Experts say that disparity is part of a trend underway in pockets throughout the country: More buyers are choosing to settle down in or near major cities to be near work and save on transportation costs rather than move to the suburbs, says Halici. The diminished demand for homes in the suburbs then pushes the eventual purchase price of homes down.

Going forward, an even greater spread between the listing and sales prices could materialize, experts say. In February, 232 homes in the area received a foreclosure notice – that’s the first step in a foreclosure process – and while that number isn’t big it’s a 130% jump from a year prior, according to RealtyTrac.com. Those homeowners who manage to sell may have to accept a lower price.

3 Most Realistic:

Las Vegas

Median listing price: $120,000
Median sales price: $121,800
Difference: +1.5%

Some cities are actually posting median sales prices that are higher than asking prices. Experts say investor demand for distressed homes in Las Vegas often leads to bidding wards that drive purchase prices up to the asking price or more. An epicenter of the housing crisis, the Las Vegas market by some accounts is treading along the bottom. As lenders try to sell the homes they previously foreclosed, they’re pricing them either at or slightly below current market value, says Brad Snyder, a Las Vegas realtor with ZipRealty. That’s also the case with homeowners trying to avoid a foreclosure by selling their home in a short sale, he says. (With a short sale, a home sells at a price that’s lower than the amount the borrower owes the lender.)

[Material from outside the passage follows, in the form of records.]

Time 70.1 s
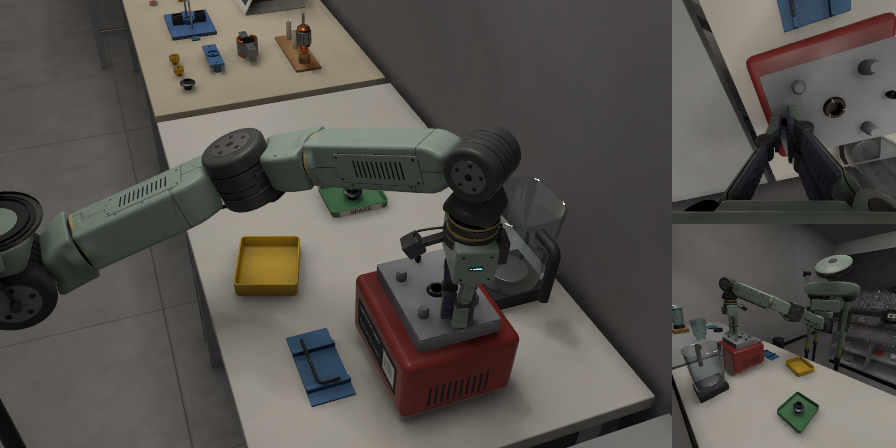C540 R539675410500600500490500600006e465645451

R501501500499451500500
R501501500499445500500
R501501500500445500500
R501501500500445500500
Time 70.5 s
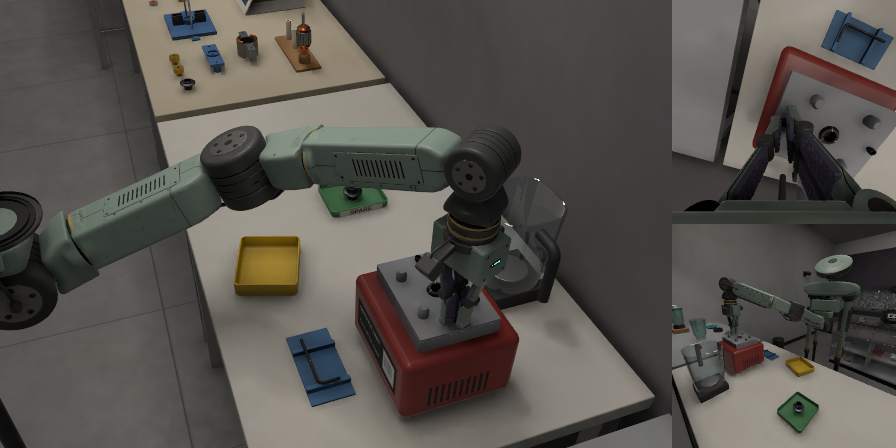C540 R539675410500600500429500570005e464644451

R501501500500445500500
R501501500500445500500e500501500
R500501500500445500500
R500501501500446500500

Collectively, foreclosures and short sales account for about 80% of sales in the metro area, Snyder says. It’s unclear how long that trend can last. The narrow difference between the listing and the sales price could get bigger if foreclosures spike again. Last year, the Nevada legislature passed a bill requiring lenders to clear more hurdles before foreclosing on a home. That’s helped restrict the number of properties selling on the cheap in the area for the time being.

Boston

Median listing price: $319,000
Median sales price: $325,000
Percent difference: +2%

Boston’s market wasn’t as clobbered as much as some regions of the country and remained fairly stable throughout the recession, experts say. But recent signs indicate sales are picking up in earnest. “Properties that have been sitting for a long period of time are starting to move,” says David Cary, managing director of Integra Realty Resources in Boston. “We didn’t have the tremendous explosion of growth in Arizona, Florida or Nevada,” he says, “so we didn’t have to absorb that excess inventory.” What’s more, increased demand for high-end condos and homes in the South End bodes well for the wider real estate market there, says Matthew Cloutier,  a realtor based there.

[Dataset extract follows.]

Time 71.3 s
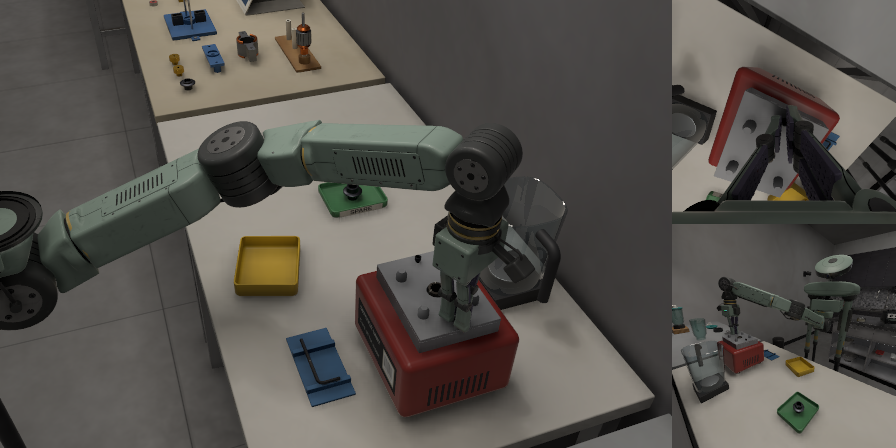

Higher earners see value at current prices, Cloutier says – in fact, a third of his buyers are paying all cash. “We started noticing we weren’t in a typical winter market last Thanksgiving or Christmas,” he says. “It didn’t slow down the way it usually does.” But inventory is still tight: of the 140 South End residences on the market, 33 have offers, while an additional 102 units were recently pulled off the market, Cloutier says.

Tampa, Fl.

Median listing price: $139,900
Median sales price: $135,500
Discount: -3%

Tampa took a heavier hit on home values than Jacksonville during the recession, says Frankel. As such, property prices took longer to recover. While investors, second-home buyers and retirees are slowly coming back into the Florida market, more of the activity is in larger cities like Miami, Frankel says. But the rise in asking prices in Tampa shows that it’s shadowing the recovery of some larger markets, he says.

There have been signs of life in the market, but they’ve been spotty, says Willy Culkar, an estate agent in Lipply Real Estate in Clearwater, Fla. “One month it seems like we’re improving and the next we’re not,” he says. And inventories in the Greater Tampa Area are about half of what they were 12 months ago. “Good properties are going quick,” he says.